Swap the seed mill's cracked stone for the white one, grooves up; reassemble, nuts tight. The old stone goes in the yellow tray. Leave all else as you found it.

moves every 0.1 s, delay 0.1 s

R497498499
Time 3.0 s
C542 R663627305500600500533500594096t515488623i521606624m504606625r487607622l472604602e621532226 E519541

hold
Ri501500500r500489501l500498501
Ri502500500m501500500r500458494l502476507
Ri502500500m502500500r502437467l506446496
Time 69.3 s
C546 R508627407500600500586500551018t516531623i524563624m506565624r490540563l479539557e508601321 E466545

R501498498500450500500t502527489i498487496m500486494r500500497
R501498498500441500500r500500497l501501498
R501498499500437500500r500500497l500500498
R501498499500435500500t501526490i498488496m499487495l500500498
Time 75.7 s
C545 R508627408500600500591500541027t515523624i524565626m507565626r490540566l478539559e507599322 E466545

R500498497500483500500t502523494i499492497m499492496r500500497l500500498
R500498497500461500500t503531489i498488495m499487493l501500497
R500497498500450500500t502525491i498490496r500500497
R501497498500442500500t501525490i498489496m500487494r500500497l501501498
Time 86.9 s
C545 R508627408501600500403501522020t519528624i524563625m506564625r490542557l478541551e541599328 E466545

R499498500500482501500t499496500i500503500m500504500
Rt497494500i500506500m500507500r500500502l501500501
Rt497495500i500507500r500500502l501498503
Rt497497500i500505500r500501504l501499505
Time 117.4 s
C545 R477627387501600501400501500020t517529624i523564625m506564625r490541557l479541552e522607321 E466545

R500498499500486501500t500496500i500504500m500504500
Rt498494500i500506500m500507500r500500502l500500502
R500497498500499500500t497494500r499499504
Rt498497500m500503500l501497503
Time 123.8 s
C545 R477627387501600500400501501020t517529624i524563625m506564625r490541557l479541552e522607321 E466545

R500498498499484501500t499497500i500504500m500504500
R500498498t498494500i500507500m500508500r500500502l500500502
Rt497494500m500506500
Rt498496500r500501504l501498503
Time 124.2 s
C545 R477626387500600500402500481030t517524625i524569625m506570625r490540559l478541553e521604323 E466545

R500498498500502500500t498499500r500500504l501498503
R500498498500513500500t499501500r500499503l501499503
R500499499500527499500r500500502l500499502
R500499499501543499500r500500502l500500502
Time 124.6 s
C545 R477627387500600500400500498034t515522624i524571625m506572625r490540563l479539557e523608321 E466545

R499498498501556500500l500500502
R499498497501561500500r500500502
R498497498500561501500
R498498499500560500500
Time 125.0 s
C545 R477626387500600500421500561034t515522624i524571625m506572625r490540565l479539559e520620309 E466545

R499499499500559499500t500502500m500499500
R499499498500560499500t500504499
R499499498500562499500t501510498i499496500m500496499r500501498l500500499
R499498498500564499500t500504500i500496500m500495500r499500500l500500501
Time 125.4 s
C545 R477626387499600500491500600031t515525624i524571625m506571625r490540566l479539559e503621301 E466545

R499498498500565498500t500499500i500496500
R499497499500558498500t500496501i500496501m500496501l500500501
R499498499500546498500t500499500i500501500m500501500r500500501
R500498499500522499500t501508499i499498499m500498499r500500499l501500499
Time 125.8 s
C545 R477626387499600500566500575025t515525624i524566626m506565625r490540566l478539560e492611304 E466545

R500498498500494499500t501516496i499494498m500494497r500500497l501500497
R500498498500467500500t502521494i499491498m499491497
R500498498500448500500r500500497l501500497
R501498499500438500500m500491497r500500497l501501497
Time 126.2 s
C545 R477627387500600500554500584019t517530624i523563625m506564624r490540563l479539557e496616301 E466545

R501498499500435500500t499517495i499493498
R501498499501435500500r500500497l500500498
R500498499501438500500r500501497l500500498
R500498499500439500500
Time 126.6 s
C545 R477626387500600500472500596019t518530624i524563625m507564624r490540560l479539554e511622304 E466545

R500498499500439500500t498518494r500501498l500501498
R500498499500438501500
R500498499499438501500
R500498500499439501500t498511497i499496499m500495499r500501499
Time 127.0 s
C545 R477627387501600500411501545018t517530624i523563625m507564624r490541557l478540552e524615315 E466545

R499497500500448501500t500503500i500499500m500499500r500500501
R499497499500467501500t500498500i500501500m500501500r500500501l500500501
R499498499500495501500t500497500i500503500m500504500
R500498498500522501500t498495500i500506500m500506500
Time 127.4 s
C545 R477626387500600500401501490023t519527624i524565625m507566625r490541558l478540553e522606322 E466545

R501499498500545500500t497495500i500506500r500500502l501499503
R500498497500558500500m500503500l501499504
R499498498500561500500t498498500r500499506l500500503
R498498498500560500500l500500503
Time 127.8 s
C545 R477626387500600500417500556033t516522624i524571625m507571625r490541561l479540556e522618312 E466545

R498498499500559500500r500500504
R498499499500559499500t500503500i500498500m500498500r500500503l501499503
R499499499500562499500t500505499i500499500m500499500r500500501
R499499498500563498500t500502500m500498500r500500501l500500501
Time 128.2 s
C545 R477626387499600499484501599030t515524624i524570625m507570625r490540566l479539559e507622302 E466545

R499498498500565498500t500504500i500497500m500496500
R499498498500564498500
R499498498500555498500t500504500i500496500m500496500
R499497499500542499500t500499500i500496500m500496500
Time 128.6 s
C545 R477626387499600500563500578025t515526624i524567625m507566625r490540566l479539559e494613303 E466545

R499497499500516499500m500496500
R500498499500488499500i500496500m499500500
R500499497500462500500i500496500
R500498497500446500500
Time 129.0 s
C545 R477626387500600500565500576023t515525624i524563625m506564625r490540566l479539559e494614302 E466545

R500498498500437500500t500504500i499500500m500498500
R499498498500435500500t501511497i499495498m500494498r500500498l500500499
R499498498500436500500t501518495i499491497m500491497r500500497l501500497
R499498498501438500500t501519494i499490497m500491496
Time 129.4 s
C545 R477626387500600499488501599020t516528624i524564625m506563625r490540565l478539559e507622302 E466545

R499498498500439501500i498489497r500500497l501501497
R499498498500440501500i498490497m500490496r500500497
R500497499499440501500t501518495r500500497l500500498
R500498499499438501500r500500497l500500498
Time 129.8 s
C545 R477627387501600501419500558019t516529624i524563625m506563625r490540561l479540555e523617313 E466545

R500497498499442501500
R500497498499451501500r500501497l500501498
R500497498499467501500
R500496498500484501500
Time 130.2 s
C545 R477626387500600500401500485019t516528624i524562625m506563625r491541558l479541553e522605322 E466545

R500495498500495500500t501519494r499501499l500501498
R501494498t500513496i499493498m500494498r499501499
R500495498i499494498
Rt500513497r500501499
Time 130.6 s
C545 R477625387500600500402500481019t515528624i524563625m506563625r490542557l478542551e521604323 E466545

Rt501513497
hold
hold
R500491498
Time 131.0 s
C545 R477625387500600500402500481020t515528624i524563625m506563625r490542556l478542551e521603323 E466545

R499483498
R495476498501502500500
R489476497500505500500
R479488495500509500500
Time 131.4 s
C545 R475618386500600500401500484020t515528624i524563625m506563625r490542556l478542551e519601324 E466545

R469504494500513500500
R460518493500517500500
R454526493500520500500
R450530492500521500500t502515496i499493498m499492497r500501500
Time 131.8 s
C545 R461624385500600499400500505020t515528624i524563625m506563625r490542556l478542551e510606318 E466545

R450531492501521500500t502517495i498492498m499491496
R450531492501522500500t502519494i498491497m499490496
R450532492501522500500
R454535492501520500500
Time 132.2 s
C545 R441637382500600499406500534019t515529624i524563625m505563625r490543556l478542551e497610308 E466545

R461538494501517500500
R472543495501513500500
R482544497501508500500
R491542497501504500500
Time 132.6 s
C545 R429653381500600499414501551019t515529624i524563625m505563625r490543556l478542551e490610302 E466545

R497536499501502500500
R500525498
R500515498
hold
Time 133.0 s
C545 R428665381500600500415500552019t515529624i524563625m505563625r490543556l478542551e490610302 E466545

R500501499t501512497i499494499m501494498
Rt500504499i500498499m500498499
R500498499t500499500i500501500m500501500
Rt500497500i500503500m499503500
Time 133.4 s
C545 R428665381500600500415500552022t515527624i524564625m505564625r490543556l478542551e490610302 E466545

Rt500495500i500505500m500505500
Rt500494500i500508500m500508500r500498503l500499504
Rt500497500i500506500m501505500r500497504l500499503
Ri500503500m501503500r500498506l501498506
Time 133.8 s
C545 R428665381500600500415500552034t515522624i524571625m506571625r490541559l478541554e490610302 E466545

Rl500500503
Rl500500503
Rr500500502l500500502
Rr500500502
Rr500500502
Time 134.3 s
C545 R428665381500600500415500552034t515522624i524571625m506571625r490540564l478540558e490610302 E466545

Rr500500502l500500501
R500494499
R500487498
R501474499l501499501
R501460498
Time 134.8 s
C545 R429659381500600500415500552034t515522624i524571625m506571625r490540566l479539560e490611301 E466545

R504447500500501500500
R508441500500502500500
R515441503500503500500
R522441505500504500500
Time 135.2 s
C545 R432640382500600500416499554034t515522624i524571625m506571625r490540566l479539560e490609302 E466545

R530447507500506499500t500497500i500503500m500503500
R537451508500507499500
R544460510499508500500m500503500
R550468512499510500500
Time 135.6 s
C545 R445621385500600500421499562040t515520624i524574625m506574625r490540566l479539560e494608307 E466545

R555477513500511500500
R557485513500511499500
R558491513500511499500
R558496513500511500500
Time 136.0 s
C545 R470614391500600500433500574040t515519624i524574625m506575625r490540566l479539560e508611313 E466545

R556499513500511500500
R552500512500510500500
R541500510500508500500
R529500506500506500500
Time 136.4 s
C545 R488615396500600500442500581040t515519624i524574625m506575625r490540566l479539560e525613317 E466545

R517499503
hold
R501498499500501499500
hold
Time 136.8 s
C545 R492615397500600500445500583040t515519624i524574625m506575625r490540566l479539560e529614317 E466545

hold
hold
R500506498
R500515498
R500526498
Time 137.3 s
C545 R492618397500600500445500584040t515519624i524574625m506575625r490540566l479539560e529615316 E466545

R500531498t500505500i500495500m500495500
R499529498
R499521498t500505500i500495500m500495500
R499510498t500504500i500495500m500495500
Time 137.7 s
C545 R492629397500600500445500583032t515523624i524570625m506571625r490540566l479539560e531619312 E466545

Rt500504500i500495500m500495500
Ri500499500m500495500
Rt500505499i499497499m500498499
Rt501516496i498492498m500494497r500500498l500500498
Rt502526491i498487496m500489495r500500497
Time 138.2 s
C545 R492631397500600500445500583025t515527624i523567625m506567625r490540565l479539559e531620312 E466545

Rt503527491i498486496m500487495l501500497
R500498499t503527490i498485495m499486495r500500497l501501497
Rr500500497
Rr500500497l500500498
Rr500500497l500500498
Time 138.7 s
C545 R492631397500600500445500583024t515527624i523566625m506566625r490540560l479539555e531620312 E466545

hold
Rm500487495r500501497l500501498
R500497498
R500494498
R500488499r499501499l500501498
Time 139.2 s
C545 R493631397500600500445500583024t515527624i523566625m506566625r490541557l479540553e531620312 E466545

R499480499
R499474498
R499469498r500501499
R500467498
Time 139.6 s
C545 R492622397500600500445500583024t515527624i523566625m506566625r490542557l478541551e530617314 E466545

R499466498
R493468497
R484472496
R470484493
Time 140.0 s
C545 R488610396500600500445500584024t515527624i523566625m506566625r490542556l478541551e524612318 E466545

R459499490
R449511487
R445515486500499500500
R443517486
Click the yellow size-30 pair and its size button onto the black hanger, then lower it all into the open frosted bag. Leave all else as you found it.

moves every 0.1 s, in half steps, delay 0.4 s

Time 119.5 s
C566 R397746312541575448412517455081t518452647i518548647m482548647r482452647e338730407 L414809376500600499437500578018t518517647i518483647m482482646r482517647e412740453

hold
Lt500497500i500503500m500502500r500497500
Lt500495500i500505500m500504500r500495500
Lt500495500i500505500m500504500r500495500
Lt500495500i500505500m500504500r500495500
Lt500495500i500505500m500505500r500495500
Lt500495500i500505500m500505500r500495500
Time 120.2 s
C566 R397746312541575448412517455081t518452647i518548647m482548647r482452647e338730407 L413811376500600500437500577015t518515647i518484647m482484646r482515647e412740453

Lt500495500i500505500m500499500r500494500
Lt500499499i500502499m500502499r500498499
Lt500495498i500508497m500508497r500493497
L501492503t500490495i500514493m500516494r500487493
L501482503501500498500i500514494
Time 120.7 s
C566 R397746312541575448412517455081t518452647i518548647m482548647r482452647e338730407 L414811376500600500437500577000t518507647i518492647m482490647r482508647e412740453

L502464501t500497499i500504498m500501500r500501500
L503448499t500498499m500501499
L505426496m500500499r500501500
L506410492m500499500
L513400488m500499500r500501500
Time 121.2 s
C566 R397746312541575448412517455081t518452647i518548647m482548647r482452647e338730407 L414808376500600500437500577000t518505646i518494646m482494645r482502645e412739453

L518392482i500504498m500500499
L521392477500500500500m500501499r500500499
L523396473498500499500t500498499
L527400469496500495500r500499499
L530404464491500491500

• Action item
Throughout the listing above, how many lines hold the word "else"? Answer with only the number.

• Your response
2